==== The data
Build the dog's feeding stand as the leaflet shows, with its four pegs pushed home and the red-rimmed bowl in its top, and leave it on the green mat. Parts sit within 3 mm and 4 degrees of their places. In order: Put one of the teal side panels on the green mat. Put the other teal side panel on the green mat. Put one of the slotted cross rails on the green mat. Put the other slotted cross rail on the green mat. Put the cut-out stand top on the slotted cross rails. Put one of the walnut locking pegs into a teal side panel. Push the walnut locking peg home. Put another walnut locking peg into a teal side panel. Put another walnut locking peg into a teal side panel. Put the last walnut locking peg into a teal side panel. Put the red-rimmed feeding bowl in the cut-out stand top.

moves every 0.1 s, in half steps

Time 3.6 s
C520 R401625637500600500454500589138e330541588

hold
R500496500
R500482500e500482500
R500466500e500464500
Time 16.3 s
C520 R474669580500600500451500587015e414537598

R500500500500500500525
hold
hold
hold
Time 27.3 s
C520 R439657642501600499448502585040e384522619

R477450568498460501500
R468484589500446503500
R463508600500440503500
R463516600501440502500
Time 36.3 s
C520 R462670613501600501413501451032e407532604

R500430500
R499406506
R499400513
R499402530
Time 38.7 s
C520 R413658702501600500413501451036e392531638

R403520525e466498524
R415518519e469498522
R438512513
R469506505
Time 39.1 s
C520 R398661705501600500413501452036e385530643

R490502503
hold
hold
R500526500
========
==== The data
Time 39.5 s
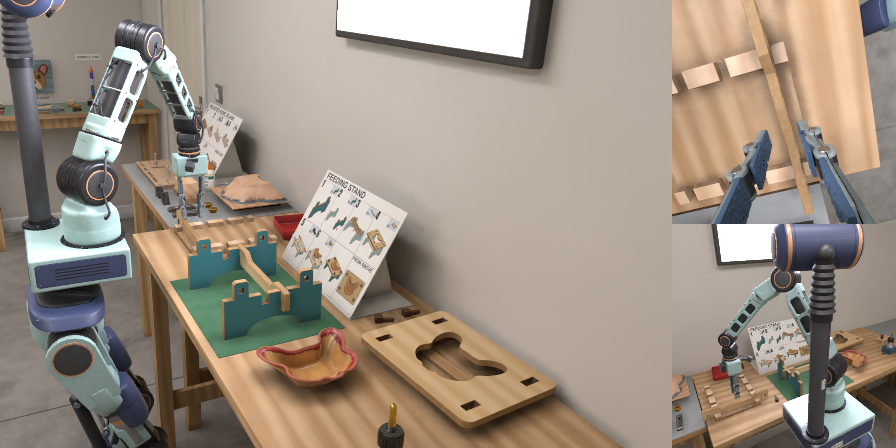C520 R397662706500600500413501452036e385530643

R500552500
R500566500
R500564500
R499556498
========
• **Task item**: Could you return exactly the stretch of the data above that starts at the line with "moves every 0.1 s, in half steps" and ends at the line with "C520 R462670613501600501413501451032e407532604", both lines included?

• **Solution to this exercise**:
moves every 0.1 s, in half steps

Time 3.6 s
C520 R401625637500600500454500589138e330541588

hold
R500496500
R500482500e500482500
R500466500e500464500
Time 16.3 s
C520 R474669580500600500451500587015e414537598

R500500500500500500525
hold
hold
hold
Time 27.3 s
C520 R439657642501600499448502585040e384522619

R477450568498460501500
R468484589500446503500
R463508600500440503500
R463516600501440502500
Time 36.3 s
C520 R462670613501600501413501451032e407532604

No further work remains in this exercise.